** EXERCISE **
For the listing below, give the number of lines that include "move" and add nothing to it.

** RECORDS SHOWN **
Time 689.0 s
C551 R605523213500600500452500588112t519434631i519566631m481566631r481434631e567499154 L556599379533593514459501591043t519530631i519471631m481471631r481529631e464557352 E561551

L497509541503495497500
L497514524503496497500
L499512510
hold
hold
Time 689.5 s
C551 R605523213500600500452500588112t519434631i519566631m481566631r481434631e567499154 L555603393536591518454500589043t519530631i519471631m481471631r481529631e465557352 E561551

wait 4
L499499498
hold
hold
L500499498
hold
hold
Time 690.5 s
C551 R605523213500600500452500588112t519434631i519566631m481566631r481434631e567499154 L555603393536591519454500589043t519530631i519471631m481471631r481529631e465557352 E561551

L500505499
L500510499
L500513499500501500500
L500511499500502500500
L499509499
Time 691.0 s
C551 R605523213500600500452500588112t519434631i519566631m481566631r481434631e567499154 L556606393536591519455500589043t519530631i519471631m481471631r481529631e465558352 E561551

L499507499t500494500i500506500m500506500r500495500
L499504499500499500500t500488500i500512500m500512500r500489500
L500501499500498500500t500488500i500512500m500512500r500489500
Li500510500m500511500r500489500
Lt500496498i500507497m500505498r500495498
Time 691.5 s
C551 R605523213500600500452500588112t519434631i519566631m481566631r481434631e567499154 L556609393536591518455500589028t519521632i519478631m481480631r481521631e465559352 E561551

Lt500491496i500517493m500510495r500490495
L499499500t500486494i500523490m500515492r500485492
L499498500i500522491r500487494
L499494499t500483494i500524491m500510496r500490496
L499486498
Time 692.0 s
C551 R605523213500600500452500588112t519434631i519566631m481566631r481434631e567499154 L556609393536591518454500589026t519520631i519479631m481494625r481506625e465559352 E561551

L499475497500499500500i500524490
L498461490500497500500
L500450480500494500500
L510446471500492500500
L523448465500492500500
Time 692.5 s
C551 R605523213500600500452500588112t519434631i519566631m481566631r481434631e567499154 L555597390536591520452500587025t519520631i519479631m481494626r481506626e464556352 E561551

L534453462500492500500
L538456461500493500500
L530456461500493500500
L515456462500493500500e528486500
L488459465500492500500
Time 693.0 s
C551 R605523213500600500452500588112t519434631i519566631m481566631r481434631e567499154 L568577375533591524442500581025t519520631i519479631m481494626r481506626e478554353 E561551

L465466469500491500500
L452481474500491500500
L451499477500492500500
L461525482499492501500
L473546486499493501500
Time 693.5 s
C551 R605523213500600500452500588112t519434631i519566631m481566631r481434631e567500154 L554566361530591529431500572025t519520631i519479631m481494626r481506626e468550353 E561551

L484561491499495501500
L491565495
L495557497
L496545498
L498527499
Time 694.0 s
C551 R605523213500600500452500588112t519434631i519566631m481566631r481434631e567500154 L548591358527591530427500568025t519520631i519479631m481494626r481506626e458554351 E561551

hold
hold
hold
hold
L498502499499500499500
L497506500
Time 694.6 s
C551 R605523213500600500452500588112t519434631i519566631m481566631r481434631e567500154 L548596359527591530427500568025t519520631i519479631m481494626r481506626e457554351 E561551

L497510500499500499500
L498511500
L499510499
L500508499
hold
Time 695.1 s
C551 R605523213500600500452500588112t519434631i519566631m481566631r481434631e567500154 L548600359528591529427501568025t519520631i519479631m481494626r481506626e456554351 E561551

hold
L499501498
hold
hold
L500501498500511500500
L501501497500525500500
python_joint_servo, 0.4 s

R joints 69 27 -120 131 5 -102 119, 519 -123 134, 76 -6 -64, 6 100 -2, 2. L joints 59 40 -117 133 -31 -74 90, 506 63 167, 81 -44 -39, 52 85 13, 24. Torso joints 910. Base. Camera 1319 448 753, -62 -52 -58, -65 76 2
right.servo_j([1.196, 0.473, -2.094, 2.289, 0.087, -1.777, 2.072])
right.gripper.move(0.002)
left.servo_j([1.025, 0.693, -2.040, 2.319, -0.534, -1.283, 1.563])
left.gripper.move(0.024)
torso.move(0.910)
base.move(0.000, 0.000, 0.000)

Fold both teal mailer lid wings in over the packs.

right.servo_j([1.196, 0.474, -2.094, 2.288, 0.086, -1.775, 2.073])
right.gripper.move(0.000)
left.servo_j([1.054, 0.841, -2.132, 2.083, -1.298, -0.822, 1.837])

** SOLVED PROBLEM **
5